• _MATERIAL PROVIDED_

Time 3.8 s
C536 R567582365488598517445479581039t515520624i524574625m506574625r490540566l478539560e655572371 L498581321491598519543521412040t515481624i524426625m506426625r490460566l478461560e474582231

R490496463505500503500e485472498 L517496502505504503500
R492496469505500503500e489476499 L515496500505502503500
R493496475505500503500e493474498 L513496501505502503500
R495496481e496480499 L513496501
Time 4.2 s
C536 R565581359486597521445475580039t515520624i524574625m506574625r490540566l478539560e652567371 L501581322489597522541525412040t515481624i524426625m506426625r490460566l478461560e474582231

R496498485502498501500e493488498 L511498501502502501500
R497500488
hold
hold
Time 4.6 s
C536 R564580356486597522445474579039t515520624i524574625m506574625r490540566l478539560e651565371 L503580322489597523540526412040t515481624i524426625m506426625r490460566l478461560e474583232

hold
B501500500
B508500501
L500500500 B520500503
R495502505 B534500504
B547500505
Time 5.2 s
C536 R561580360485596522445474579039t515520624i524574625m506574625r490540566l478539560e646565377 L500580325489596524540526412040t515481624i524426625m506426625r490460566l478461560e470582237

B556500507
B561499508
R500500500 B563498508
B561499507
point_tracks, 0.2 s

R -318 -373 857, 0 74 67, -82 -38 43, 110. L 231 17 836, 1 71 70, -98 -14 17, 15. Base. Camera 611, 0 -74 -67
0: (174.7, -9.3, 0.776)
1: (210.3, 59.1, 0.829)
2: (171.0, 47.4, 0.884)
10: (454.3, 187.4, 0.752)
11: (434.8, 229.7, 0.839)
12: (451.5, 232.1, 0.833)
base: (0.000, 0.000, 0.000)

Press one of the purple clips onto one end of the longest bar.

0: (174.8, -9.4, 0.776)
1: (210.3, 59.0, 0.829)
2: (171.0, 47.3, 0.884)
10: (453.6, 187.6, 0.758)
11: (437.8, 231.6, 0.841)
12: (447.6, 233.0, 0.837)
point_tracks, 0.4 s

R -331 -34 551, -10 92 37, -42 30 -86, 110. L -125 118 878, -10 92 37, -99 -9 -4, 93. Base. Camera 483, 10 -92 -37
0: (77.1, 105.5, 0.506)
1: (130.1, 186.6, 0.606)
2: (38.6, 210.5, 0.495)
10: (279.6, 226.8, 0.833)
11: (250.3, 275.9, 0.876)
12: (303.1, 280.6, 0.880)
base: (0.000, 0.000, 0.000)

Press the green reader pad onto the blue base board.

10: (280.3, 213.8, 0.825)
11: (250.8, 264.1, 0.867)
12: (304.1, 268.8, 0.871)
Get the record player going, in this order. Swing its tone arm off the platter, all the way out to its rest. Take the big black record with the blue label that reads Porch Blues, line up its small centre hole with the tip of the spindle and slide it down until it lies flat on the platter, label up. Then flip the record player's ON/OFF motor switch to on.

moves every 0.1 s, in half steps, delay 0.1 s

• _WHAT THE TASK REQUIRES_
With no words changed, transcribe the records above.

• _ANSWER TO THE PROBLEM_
Time 3.8 s
C536 R567582365488598517445479581039t515520624i524574625m506574625r490540566l478539560e655572371 L498581321491598519543521412040t515481624i524426625m506426625r490460566l478461560e474582231

R490496463505500503500e485472498 L517496502505504503500
R492496469505500503500e489476499 L515496500505502503500
R493496475505500503500e493474498 L513496501505502503500
R495496481e496480499 L513496501
Time 4.2 s
C536 R565581359486597521445475580039t515520624i524574625m506574625r490540566l478539560e652567371 L501581322489597522541525412040t515481624i524426625m506426625r490460566l478461560e474582231

R496498485502498501500e493488498 L511498501502502501500
R497500488
hold
hold
Time 4.6 s
C536 R564580356486597522445474579039t515520624i524574625m506574625r490540566l478539560e651565371 L503580322489597523540526412040t515481624i524426625m506426625r490460566l478461560e474583232

hold
B501500500
B508500501
L500500500 B520500503
R495502505 B534500504
B547500505
Time 5.2 s
C536 R561580360485596522445474579039t515520624i524574625m506574625r490540566l478539560e646565377 L500580325489596524540526412040t515481624i524426625m506426625r490460566l478461560e470582237

B556500507
B561499508
R500500500 B563498508
B561499507
point_tracks, 0.2 s

R -318 -373 857, 0 74 67, -82 -38 43, 110. L 231 17 836, 1 71 70, -98 -14 17, 15. Base. Camera 611, 0 -74 -67
0: (174.7, -9.3, 0.776)
1: (210.3, 59.1, 0.829)
2: (171.0, 47.4, 0.884)
10: (454.3, 187.4, 0.752)
11: (434.8, 229.7, 0.839)
12: (451.5, 232.1, 0.833)
base: (0.000, 0.000, 0.000)

Press one of the purple clips onto one end of the longest bar.

0: (174.8, -9.4, 0.776)
1: (210.3, 59.0, 0.829)
2: (171.0, 47.3, 0.884)
10: (453.6, 187.6, 0.758)
11: (437.8, 231.6, 0.841)
12: (447.6, 233.0, 0.837)
point_tracks, 0.4 s

R -331 -34 551, -10 92 37, -42 30 -86, 110. L -125 118 878, -10 92 37, -99 -9 -4, 93. Base. Camera 483, 10 -92 -37
0: (77.1, 105.5, 0.506)
1: (130.1, 186.6, 0.606)
2: (38.6, 210.5, 0.495)
10: (279.6, 226.8, 0.833)
11: (250.3, 275.9, 0.876)
12: (303.1, 280.6, 0.880)
base: (0.000, 0.000, 0.000)

Press the green reader pad onto the blue base board.

10: (280.3, 213.8, 0.825)
11: (250.8, 264.1, 0.867)
12: (304.1, 268.8, 0.871)
Get the record player going, in this order. Swing its tone arm off the platter, all the way out to its rest. Take the big black record with the blue label that reads Porch Blues, line up its small centre hole with the tip of the spindle and slide it down until it lies flat on the platter, label up. Then flip the record player's ON/OFF motor switch to on.

moves every 0.1 s, in half steps, delay 0.1 s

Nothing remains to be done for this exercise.